Real-time cycle-slip detection and repair for BeiDou triple-frequency undifferenced observations

A new method of real-time cycle-slip detection and repair for BeiDou navigation satellite system (BDS) triple-frequency undifferenced observations is proposed. The method, which is based on code–phase and geometry-free phase combinations, composes linearly independent combination observations to uniquely determine the cycle-slip of original frequency phase observations in two independent steps. First, two extra-wide lane (EWL) code–phase combinations are utilised to determine the EWL combination cycle-slips. The sum of the carrier phase combination coefficients is zero. Second, the geometry-free phase combination with a non-zero sum of combination coefficients composes linearly independent combination observations with two code–phase combinations.
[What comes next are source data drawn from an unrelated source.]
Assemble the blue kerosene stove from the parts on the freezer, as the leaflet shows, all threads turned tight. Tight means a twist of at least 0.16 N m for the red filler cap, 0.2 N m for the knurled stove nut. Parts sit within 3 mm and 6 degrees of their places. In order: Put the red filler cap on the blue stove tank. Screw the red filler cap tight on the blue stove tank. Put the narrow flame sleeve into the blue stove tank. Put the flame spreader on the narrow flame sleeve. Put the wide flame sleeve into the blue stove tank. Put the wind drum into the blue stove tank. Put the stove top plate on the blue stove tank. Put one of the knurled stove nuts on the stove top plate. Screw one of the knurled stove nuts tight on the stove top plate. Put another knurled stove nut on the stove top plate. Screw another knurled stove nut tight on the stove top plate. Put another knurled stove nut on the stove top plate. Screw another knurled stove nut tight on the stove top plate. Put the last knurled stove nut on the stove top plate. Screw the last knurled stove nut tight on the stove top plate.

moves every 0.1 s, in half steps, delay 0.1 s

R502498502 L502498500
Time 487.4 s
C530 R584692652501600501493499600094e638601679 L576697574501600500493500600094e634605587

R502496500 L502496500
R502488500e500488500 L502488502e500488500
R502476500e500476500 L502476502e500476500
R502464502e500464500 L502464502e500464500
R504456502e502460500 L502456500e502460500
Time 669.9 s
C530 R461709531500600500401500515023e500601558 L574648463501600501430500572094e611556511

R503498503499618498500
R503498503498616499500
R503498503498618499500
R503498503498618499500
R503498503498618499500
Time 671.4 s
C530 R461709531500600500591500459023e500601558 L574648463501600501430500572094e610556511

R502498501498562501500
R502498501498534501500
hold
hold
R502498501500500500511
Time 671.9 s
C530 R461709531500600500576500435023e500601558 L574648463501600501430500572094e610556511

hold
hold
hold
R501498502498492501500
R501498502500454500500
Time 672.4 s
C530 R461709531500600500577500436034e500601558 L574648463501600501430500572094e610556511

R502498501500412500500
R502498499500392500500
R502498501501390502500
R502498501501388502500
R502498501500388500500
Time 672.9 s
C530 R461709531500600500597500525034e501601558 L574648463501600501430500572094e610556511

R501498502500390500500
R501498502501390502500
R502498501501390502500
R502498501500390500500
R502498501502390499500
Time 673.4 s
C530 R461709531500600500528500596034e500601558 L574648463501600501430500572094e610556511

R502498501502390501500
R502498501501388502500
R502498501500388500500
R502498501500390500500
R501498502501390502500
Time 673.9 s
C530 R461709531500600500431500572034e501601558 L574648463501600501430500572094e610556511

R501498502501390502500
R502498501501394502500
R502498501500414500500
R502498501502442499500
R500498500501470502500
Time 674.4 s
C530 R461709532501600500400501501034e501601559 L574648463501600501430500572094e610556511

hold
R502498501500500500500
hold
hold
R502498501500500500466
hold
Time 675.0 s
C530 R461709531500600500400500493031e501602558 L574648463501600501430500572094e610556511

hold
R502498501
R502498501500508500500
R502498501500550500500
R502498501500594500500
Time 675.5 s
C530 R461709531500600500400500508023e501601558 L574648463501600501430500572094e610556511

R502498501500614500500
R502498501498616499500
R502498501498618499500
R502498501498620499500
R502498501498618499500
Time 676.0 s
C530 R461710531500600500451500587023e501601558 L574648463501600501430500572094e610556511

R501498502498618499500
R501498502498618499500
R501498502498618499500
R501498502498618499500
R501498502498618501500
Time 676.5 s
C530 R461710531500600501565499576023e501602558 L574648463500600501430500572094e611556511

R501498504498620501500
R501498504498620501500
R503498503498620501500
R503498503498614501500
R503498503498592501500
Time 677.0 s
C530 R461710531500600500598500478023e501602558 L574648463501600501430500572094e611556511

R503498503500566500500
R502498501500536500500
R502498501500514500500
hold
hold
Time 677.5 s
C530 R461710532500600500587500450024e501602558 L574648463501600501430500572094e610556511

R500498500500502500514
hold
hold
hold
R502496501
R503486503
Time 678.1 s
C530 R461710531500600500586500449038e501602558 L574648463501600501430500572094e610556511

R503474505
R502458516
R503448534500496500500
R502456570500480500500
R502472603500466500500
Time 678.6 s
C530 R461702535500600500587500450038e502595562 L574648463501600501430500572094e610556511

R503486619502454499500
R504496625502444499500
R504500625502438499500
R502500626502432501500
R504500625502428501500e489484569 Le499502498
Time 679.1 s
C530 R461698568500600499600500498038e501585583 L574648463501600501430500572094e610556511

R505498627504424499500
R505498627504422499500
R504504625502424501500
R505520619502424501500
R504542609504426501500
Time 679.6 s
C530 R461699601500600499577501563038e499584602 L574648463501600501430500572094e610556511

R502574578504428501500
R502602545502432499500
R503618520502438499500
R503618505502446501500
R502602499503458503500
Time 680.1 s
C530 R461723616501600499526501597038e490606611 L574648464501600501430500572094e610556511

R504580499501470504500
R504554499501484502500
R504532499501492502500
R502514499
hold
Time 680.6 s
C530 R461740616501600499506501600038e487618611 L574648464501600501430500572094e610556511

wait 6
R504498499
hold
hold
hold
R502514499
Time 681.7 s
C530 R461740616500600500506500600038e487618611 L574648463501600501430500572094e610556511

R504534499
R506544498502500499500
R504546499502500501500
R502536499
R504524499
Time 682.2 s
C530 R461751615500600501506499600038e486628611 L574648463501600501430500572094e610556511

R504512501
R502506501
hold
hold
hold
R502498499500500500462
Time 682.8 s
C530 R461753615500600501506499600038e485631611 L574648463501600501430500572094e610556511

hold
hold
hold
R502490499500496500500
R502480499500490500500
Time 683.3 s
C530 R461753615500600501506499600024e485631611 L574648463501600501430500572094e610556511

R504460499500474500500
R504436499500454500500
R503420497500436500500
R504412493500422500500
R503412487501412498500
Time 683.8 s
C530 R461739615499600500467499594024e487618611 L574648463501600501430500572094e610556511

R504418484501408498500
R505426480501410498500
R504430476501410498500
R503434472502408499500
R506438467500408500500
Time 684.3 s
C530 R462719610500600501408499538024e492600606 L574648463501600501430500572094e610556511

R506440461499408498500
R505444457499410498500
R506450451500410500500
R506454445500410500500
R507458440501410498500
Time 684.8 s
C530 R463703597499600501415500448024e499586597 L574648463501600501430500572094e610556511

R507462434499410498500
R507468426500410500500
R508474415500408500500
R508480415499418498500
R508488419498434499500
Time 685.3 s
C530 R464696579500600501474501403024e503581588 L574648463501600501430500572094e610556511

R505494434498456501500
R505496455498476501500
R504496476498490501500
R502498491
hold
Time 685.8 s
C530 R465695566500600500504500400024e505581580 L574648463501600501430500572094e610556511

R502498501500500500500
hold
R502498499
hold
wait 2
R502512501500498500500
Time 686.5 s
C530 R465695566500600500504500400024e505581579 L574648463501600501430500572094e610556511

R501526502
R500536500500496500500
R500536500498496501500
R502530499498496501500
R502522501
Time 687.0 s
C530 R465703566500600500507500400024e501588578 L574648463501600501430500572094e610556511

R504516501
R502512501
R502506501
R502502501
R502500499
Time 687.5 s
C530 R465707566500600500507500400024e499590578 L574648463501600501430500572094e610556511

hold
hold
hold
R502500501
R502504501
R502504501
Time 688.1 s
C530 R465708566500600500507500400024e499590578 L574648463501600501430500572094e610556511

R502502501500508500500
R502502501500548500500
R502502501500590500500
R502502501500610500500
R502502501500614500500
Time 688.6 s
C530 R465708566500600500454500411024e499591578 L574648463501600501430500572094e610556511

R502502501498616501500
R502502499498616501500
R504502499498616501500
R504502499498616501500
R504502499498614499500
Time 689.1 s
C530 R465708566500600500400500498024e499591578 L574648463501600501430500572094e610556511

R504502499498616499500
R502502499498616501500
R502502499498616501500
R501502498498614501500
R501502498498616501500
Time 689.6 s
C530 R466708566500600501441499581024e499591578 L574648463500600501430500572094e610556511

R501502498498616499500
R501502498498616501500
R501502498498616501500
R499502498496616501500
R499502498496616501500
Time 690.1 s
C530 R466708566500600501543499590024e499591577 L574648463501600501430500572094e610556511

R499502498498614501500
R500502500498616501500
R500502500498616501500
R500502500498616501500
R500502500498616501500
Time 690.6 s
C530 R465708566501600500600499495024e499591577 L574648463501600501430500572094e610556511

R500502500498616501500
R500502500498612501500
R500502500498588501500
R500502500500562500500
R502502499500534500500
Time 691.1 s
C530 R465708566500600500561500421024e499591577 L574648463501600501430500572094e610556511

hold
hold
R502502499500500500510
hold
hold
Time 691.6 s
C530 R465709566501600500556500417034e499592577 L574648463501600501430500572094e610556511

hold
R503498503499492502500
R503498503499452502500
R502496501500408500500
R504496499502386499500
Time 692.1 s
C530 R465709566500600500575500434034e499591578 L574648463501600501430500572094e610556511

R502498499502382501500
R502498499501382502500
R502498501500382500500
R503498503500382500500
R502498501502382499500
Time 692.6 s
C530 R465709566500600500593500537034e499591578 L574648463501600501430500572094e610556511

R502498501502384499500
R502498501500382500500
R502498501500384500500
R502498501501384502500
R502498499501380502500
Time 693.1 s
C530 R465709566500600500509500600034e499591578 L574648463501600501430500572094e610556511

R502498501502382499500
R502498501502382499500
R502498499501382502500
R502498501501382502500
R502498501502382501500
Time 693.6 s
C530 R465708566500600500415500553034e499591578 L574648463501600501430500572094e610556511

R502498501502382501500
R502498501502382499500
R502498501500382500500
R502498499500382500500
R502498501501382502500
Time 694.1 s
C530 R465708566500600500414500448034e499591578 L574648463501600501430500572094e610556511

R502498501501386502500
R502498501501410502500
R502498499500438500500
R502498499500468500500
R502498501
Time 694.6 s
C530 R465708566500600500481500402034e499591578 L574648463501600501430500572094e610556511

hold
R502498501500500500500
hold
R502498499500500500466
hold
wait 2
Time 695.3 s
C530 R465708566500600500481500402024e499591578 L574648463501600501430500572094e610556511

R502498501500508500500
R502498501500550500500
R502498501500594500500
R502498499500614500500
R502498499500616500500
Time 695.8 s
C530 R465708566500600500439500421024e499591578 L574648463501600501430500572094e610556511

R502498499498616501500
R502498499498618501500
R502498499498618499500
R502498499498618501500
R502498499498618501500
Ionospheric delay variance systematic deviation is corrected with several previous carrier-phase observations without cycle-slip, which seriously affect the accuracy of the geometry-free phase combination observations. The BDS triple-frequency carrier-phase and code observations of different satellite types at 30 s sampling interval, which involve increased active ionospheric conditions in 1 day, are utilised to test the method. Results show that the proposed method can efficiently detect and accurately repair any cycle-slip combinations in real-time for different satellite types under active ionospheric conditions. No erroneous and leakage judgments are observed in the test.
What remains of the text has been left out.